I went through other posts on MO that discuss this topic as well, and in the meantime I read a few linked articles that work with the graph Laplacian. I understand that they view an (undirected) graph as a metric graph embedded in a surface, and the metric on the graph is approximated by Riemannian metrics which give the edge distance along the edges, and which is close to zero everywhere else on the surface. The eigenvalues of the surface Laplacian approximate the eigenvalues of the graph Laplacian, and a lot of surprisingly useful conclusions follow, about connectivity and embeddability of the graph, and even about minor-monotonicity.
I have gained a technical understanding of what is happening and how these eigenvalues (and their multiplicity) are determined, using the graph Laplacian. I also have a basic understanding of the role of a Laplacian in differential geometry, like the Laplacian of a function $f$ at a point $x$ measures by how much the average value of $f$ over small spheres around $x$ deviates from $f(x)$, or I think of it to represent the flux density of the gradient flow of $f$.

But I am failing to gain or develop such an intuition for the graph Laplacian. Conceptually or intuitively, what does a graph Laplacian represent? I am trying to understand, how can it be so powerful when applied to graphs? (I am aware that the graph Laplacian can be defined using the graph adjacency matrix, but I was unable to link this with my differential geometry intuition)

 A: Here is another interpretation of the Laplacian (for this answer I use the notation of this answer to a similar post, in particular $\nabla$ is the [graph] gradient and $\nabla^*$ is its adjoint (i.e. one of them is the incidence matrix and the other one is its transpose).

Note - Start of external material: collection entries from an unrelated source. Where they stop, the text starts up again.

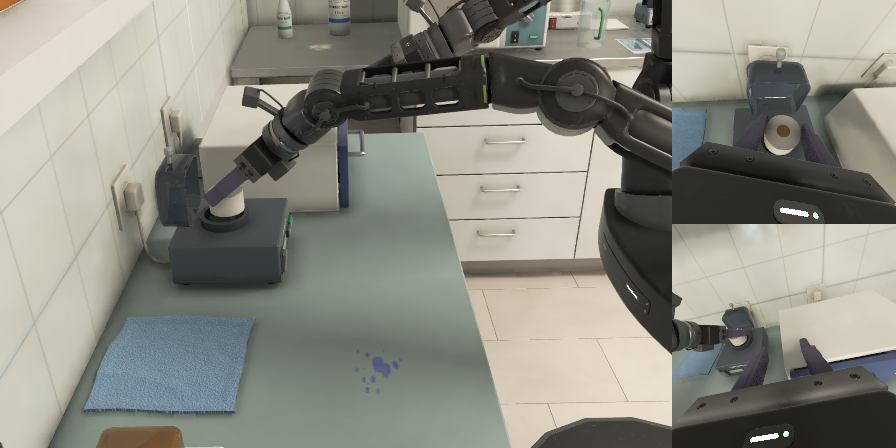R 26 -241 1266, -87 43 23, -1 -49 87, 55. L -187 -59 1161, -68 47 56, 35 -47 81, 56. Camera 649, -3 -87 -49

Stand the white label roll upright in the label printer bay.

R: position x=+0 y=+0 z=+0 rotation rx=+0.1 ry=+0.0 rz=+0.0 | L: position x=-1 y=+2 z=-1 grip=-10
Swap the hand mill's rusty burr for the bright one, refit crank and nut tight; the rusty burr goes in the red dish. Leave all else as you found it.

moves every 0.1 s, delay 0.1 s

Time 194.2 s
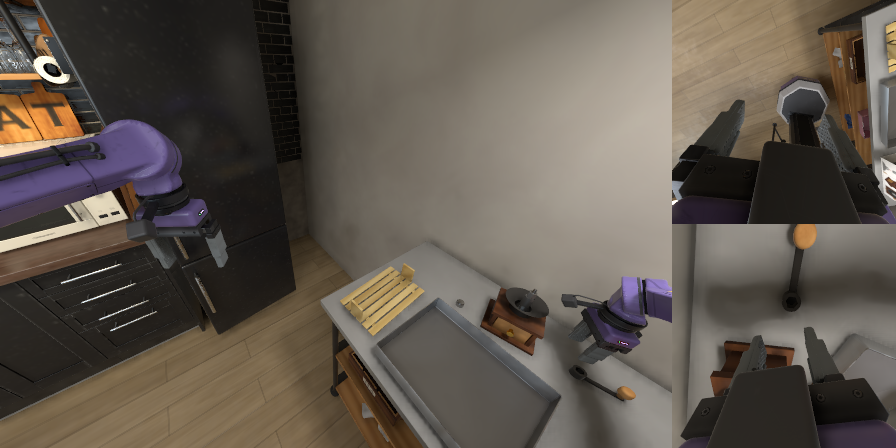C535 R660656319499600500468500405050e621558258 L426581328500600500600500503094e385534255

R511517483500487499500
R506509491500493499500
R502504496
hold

In short: the Laplacian $\nabla^* \nabla$ is the gradient (in the sense of calculus) of the energy functional.
Note: this interpretation makes it relatively clear that (on the space perpendicular to the constant function [and eventually the "alternating" function on a bipartite graph]) applying the random walk operator $P = \mathrm{Id} - \nabla^*\nabla$ will converge to the function with the smallest energy: one is following the gradient flow.
Longer version: given a function $f:X \to \mathbb{R}$ (on the vertices), look at its energy:
$$
\mathcal{E}(f) = \|\nabla f\|_{\ell^2E}^2
$$
(if $f$ were a potential for an electrical current, then this would be the power/heat produced).
On a graph the function $f$ is just a point in $n$-dimensional space (where $n = |X|$ is the number of vertices)
so the energy $\mathcal{E}$ has a gradient (in the sense of calculus; the use of gradient here is not the same as the one of $\nabla$ above).
To compute this gradient, consider any $g$ and look at
$$
\frac{\mathrm{d}}{\mathrm{d}t}\Big|_{t=0} \|\nabla(f+ tg)\|_{\ell^2}^2
$$
Since $\nabla(f+tg) = \nabla f + t \nabla g$ and  $\|\nabla h\|^2 = \langle \nabla h \mid \nabla h \rangle$, one has
$$ 
\frac{\mathrm{d}}{\mathrm{d}t}\Big|_{t=0} \|\nabla(f+ tg)\|_{\ell^2}^2 = \langle \nabla g \mid \nabla f \rangle
$$
Using the definition of the adjoint this is equal to $\langle g \mid \nabla^* \nabla f \rangle$.
This means that $\nabla^* \nabla f$ is the gradient of $\mathcal{E}$ at the "point" $f$.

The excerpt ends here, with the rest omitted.